10:06 AM: WSJ quote on screen: last time there was this much excitement about a tablet, it had some commandments written on it. Go back to 1991 when Apple announced and shipped its first PowerBooks. This was the first modern laptop computer. Apple invented the modern laptop. Had TFT screen, pushed keyboard up to have palmrests, and had a pointing device – trackball. In 2007, Apple reinvented the phone with the iPhone, now we have the iPhone 3GS, best phone in the world. All of us use laptops and smartphones now. Is there room for a third device in the middle, between a laptop and a smartphone?
10:05 AM: Apple’s revenues over $50b per year. Apple gets revenue from iPods, iPhones, and of course Macs. iPods are mobile devices. iPhones are mobile devices, and most of the Macs we ship now are laptops. Apple is a mobile devices company. That’s what we do. How does Apple stack up against all the other companies selling mobile devices – Apple is the largest mobile device company in the world. Larger than Sony’s mobile devices business, bigger than Samsung, by revenue, bigger than Nokia. Apple is #1 mobile devices company in the world. Those are the updates.
10:03 AM: 50 million visitors in one quarter. One of the newest is fourth in NYC. On Broadway a few blocks up from Lincoln Center. It’s wonderful to be putting these stores… right in the neighborhoods of our customers. Next update: App Store. Incredible phenomenon. 140,000 applications in the App Store. A few weeks ago we announced a used downloaded the 3 billionth app in around 18 months since inception. Lastly, photo of two Steves starting Apple in 1976. 34 years later, we just ended holiday quarter with $15.6B in revenue.
10:02 AM: Good morning and thank you all for coming today. We want to kick off 2010 by introducing a truly magical and revolutionary product today. But before we get to that, I have some updates. First, iPods: We sold our 250,000,000th iPod since 2001 a few weeks ago. They’ve changed the way we discover, engage + purchase music. Second update: retail stores. We now have 284 retail stores.

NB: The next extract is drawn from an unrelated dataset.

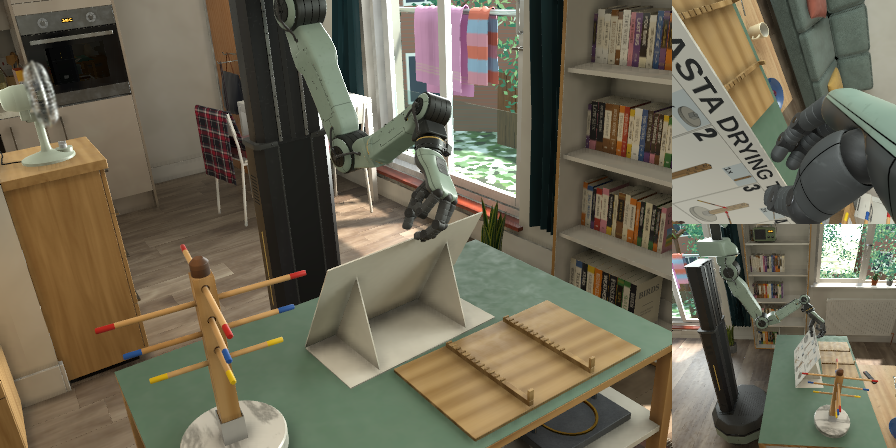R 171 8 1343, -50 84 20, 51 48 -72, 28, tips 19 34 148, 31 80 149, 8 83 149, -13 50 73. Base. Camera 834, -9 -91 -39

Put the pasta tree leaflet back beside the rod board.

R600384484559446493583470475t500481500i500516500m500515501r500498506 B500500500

10:01 AM: Applause starts from the Apple people. Steve takes the stage. Looking very similar to last time.
10:00 AM: Lights are dimming. Cameras are all focused on the stage. Dylan’s Like a Rolling Stone continues on…

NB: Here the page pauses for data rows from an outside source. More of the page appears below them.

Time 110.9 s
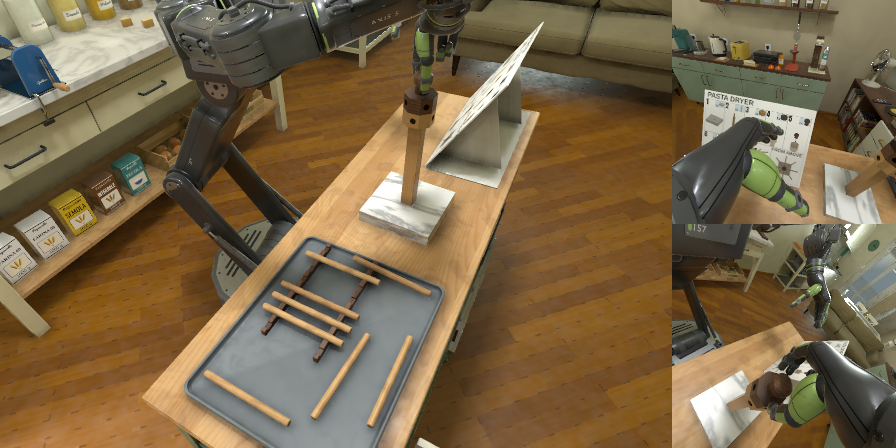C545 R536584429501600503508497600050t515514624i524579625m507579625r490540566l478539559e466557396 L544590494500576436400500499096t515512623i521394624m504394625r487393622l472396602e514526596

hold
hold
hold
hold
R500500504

10:00 AM: Thanks for joining us, everyone! I’m going to dispense in some cases with timestamps this time – don’t worry, allow the page to auto-reload and you’ll get all the good stuff.
9:57 AM: Walls have paint splattered banners matching the invite theme – three banners on each wall, with some VIP seating areas above each one.
9:56 AM: Stage is totally different than the norm: there’s a lounge chair up there with a table, and something (iPad?) laying on top of the table up there. Podium areas are set up to the left and right of the stage, bereft of typical iMacs etc. that are used at these events. Bottles of water are on one of them.
9:55 AM: Like a Rolling Stone is currently playing – a live version. “Welcome to this Apple Special Event. Please take a moment to turn off your cell phones and paging devices…”
9:53 AM: So far, a lot of live tracks – Bob Dylan et al. – have been playing within the room as people wait for the event to start. Contrast with prior heavily produced stuff, Coldplay et al.